Lefferts v. Dolton

217 Pa. 299 | Pa. | 1907

Opinion by

Mr. Justice Potter,

This action was brought to recover the balance of the purchase money, on an agreement for the sale of realty. The plaintiffs averred, and the defendant denied, that a sufficient tender of a deed for the property in question was made to the defendant, by the authorized representative of the vendor. Under the agreement, the balance of the purchase money was to be paid “ On or before the first day of April, 1904, upon execution, and delivery of the deed.” John Lefferts, a son of the vendor, on April 1, 1904, took a deed of the farm, which had been executed a day or two before, to the residence of the defendant. Not finding him at home, he sought for and found him, later in the afternoon, at the residence of his son. Lefferts said to the defendant that he had come to tell him that *301everything was now ready; that he had brought the deed; that all the liens were cleared off; that they had moved away from the property, and everything was ready for defendant; that they had now performed their part of the agreement, and they wanted the defendant to perform his part. Lefferts admits, however, that he did not produce the deed to defendant, and that it was not shown to him, and of course he did not examine it. The testimony does not show that the defendant, Dolton, refused to take the property, or that he made any statement that he would not comply with the conditions of the sale. Lefferts said merely that he told the defendant that his father, the vendor, had signed the deed, and that he then had it with him, in his pocket. N or does it appear that any demand was made by the representative of the vendor upon the defendant, for the payment of the balance of the purchase money at that time, except in so far as it might be inferred from the general statement that Lefferts made to the defendant, when he told him that they wanted him to perform his part of the contract.

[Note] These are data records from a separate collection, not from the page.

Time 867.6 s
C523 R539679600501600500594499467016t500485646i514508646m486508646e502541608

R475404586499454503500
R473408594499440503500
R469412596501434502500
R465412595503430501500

We are not able to see in this testimony anything that can properly be construed as a sufficient tender of the deed. The mere statement by Lefferts, that he had the deed in his pocket, without producing it to the defendant, and giving him an opportunity to examine it, was not sufficient. Before being called upon to pay his money, the defendant was entitled to see that the conveyance was properly signed, sealed and acknowledged, and that the description of the land to be conveyed was correct. The learned judge of the court below stated the rule accurately when he said that to constitute a valid tender, a duly executed deed must be produced by the vendor to the vendee, so that the vendee may see that it is regular in form, and that it conveys the estate he bargained for.” The vendor in the present case fell short of this requirement. Nor can we see anything in the evidence to support the contention of plaintiffs that the conduct of the defendant amounted to a waiver by him of the tender of the deed. It is true that Dolton did question the fact of the liens having been removed, but he did not say that he would not accept a deed for the property, nor did he refuse in terms to pay the balance of the purchase money. He did not say that *302he could not make the payment, or that he would not. So that in this respect the facts of the present case do not come within the principle of Herman v. City of Allegheny, 29 Pitts. L. J. 347, cited by counsel for appellants. We are of opinion that the learned judge of the court below committed no error in entering judgment for the defendant non obstante veredicto.

The assignments of error are dismissed, and the judgment is affirmed.